LATE = Intent to Treat / Compliance rate
Execution in R
Call:
lm_robust(formula = got ~ treatment, data = data_1, se_type = "HC1")
Standard error type: HC1
Coefficients:
Estimate Std. Error t value Pr(>|t|) CI Lower CI Upper DF
(Intercept) 0.3000 0.1478 2.030 0.04769 0.003168 0.5968 50
treatmentTreatment 0.4143 0.1640 2.526 0.01474 0.084898 0.7437 50
Multiple R-squared: 0.115 , Adjusted R-squared: 0.09727
F-statistic: 6.382 on 1 and 50 DF, p-value: 0.01474
LATE <- 0.2285714/0.4142957
print(LATE)
[1] 0.5517108
Execution in Stata
"C://Data analysis"
cd use "Thornton data/Data/Thornton HIV Testing Data.dta", clear
generate treatment = cond(tinc>0, 1, 0)
label define treatment 0 "Control" 1 "Treatment"
label val treatment treatment
keep if hadsex12 == 1 & hiv2004 == 1
drop if missing(tinc) | missing(got) | missing(anycond)
regress got treatment, robust
"LATE =" 0.2285714/0.4142857 dis
. cd "C://Data analysis"
C:\Data analysis
. use "Thornton data/Data/Thornton HIV Testing Data.dta", clear
. generate treatment = cond(tinc>0, 1, 0)
. label define treatment 0 "Control" 1 "Treatment"
. label val treatment treatment
. keep if hadsex12 == 1 & hiv2004 == 1
(4,698 observations deleted)
. drop if missing(tinc) | missing(got) | missing(anycond)
(70 observations deleted)
. regress got treatment, robust
Linear regression Number of obs = 52
F(1, 50) = 6.38
Prob > F = 0.0147
R-squared = 0.1150
Root MSE = .46198
------------------------------------------------------------------------------
| Robust
got | Coef. Std. Err. t P>|t| [95% Conf. Interval]
-------------+----------------------------------------------------------------
treatment | .4142857 .1639922 2.53 0.015 .0848976 .7436738
_cons | .3 .1477836 2.03 0.048 .0031679 .5968321
------------------------------------------------------------------------------
. dis "LATE =" 0.2285714/0.4142857
LATE =.55172409
The coefficient of treatment variable in this regression is equal to compliance rate that we calculated earlier. Amongst sexually active and HIV-positive respondents, we estimate that learning one’s HIV status increases the likelihood of purchasing condoms by about 55.17%. However, when we calculate the LATE estimate this way, we will not get the standard errors and we will not know if it is statistically significant. An alternative is to use the 2 SLS method to calculate the LATE effect.
Execution in R
Call:
iv_robust(formula = anycond ~ got | treatment, data = data_1,
se_type = "HC1")
Standard error type: HC1
Coefficients:
Estimate Std. Error t value Pr(>|t|) CI Lower CI Upper DF
(Intercept) 0.03448 0.1561 0.2208 0.82612 -0.279152 0.3481 50
got 0.55172 0.2729 2.0219 0.04855 0.003643 1.0998 50
Multiple R-squared: 0.1776 , Adjusted R-squared: 0.1612
F-statistic: 4.088 on 1 and 50 DF, p-value: 0.04855
Execution in Stata
"C://Data analysis"
cd use "Thornton data/Data/Thornton HIV Testing Data.dta", clear
generate treatment = cond(tinc>0, 1, 0)
label define treatment 0 "Control" 1 "Treatment"

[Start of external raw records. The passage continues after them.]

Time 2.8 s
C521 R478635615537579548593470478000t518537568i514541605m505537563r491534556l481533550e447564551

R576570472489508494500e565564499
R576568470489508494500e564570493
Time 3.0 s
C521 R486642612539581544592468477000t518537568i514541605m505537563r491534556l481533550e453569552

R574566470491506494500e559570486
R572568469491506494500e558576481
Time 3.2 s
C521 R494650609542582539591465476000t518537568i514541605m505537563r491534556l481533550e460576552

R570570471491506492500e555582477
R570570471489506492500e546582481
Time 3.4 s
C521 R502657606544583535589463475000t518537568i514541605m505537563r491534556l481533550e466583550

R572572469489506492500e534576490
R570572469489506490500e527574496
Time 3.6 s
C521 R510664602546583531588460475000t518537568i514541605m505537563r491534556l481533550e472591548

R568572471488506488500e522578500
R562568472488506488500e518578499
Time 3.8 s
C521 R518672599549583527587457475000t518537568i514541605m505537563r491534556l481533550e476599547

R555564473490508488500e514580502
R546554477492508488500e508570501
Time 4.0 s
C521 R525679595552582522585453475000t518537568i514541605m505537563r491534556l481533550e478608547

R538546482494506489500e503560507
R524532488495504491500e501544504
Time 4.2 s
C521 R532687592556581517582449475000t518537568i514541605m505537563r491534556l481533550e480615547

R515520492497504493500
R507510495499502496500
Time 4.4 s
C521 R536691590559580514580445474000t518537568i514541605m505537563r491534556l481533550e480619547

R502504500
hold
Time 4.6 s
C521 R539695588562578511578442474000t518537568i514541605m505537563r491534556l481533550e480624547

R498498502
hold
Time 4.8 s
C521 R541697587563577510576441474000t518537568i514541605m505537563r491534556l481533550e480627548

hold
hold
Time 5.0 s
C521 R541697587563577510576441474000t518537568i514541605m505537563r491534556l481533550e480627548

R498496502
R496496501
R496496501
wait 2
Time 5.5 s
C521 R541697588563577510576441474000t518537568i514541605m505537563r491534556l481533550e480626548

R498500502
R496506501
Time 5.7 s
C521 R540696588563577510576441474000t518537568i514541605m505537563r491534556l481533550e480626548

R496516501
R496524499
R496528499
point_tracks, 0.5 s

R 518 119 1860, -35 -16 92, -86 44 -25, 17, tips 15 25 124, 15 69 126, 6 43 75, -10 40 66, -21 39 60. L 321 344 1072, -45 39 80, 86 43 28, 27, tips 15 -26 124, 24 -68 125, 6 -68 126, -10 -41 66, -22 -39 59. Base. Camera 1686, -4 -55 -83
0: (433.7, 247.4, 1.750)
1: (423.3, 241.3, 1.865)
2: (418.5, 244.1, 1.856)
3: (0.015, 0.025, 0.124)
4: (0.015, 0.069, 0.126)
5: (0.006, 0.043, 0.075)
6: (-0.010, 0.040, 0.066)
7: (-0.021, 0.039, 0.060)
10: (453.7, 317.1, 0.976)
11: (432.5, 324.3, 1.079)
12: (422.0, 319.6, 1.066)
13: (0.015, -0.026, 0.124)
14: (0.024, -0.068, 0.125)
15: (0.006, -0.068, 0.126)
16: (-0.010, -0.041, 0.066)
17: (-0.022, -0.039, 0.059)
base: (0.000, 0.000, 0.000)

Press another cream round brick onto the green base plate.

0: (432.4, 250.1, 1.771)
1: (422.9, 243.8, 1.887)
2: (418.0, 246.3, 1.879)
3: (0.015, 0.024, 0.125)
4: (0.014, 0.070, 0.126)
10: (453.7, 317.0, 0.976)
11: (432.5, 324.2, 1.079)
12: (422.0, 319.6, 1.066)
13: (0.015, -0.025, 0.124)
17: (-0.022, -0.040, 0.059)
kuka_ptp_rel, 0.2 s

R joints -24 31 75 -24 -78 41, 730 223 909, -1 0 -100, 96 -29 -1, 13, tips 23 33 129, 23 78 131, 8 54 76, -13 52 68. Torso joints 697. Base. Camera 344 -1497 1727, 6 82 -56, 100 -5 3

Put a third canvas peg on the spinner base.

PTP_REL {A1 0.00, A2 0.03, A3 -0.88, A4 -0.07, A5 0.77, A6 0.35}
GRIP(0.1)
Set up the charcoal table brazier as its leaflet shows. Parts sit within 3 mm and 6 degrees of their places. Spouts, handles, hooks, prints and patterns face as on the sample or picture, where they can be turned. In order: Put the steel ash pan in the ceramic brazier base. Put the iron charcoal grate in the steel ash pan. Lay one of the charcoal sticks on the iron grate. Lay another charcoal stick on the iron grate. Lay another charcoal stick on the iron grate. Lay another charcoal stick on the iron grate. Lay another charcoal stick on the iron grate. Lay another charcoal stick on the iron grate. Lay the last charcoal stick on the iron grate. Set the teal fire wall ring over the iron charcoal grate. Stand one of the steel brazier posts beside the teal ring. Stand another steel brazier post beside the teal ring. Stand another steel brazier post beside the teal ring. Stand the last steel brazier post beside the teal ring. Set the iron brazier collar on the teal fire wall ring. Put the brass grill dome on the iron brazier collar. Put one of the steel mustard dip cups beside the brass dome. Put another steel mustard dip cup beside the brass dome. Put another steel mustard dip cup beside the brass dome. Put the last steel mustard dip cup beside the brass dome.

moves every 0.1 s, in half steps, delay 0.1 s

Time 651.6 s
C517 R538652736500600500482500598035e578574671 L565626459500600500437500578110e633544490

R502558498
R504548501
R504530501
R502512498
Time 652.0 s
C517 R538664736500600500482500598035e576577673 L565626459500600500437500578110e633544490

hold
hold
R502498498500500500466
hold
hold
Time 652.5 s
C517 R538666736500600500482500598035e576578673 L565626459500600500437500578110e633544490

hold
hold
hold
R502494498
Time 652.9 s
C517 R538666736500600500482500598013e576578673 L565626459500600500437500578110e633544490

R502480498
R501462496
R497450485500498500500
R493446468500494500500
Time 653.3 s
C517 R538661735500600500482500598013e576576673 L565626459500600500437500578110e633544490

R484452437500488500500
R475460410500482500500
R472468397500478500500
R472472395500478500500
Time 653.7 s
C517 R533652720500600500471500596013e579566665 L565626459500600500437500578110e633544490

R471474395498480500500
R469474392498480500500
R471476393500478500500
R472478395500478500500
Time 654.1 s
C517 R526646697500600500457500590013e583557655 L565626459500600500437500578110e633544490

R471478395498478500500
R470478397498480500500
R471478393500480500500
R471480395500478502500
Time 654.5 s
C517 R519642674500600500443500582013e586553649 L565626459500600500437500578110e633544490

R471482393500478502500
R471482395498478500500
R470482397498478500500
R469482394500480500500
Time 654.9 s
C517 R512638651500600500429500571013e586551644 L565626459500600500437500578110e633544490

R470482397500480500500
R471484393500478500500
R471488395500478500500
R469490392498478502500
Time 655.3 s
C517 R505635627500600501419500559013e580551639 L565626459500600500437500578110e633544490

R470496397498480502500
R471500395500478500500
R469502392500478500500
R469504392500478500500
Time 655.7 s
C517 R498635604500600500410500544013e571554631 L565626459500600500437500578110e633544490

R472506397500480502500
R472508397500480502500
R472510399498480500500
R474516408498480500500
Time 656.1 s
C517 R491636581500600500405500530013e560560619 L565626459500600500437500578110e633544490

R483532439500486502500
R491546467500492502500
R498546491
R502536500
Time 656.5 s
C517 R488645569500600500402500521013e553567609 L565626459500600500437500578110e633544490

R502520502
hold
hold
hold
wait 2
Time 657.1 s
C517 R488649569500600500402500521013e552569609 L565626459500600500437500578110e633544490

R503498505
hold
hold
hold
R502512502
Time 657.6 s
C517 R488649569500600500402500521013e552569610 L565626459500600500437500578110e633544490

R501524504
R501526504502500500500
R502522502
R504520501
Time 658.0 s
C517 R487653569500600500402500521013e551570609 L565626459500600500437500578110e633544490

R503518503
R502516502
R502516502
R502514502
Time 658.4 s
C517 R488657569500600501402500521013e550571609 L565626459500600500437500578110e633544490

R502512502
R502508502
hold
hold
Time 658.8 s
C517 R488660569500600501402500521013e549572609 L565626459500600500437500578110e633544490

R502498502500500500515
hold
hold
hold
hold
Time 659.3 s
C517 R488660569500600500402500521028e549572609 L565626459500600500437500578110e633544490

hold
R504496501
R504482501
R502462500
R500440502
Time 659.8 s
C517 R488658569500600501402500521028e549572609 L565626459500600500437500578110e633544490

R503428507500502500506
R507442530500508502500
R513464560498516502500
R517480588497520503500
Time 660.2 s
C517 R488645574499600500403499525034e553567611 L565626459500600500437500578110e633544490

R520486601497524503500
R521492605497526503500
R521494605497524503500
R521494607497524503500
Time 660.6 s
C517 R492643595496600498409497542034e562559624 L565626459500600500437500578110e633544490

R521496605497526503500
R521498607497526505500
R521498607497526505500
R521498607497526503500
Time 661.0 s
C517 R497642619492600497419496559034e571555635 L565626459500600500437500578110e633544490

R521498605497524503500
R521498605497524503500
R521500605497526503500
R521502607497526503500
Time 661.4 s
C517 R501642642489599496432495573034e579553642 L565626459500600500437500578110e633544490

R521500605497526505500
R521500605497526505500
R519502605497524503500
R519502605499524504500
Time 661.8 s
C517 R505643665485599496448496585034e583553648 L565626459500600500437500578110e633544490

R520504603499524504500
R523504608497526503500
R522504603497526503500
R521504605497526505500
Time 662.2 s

label val treatment treatment
keep if hadsex12 == 1 & hiv2004 == 1
drop if missing(tinc) | missing(got) | missing(anycond)
robust ivregress 2sls anycond (got = treatment),
. cd "C://Data analysis"
C:\Data analysis
. use "Thornton data/Data/Thornton HIV Testing Data.dta", clear
. generate treatment = cond(tinc>0, 1, 0)
. label define treatment 0 "Control" 1 "Treatment"
. label val treatment treatment
. keep if hadsex12 == 1 & hiv2004 == 1
(4,698 observations deleted)
. drop if missing(tinc) | missing(got) | missing(anycond)
(70 observations deleted)
. ivregress 2sls anycond (got = treatment), robust
Instrumental variables (2SLS) regression Number of obs = 52
Wald chi2(1) = 4.25
Prob > chi2 = 0.0392
R-squared = 0.1776
Root MSE = .44118
------------------------------------------------------------------------------
| Robust
anycond | Coef. Std. Err. z P>|z| [95% Conf. Interval]
-------------+----------------------------------------------------------------
got | .5517241 .2675736 2.06 0.039 .0272896 1.076159
_cons | .0344828 .1531167 0.23 0.822 -.2656204 .3345859
------------------------------------------------------------------------------
Instrumented: got
Instruments: treatment
The coefficient of got in the regression and the calculated value for the LATE estimate are the same. The 2SLS regression estimates a p-value of 0.039 for got. Therefore, we can conclude that learning about one’s HIV-positive status increases the likelihood of purchasing condoms by a statistically significant margin.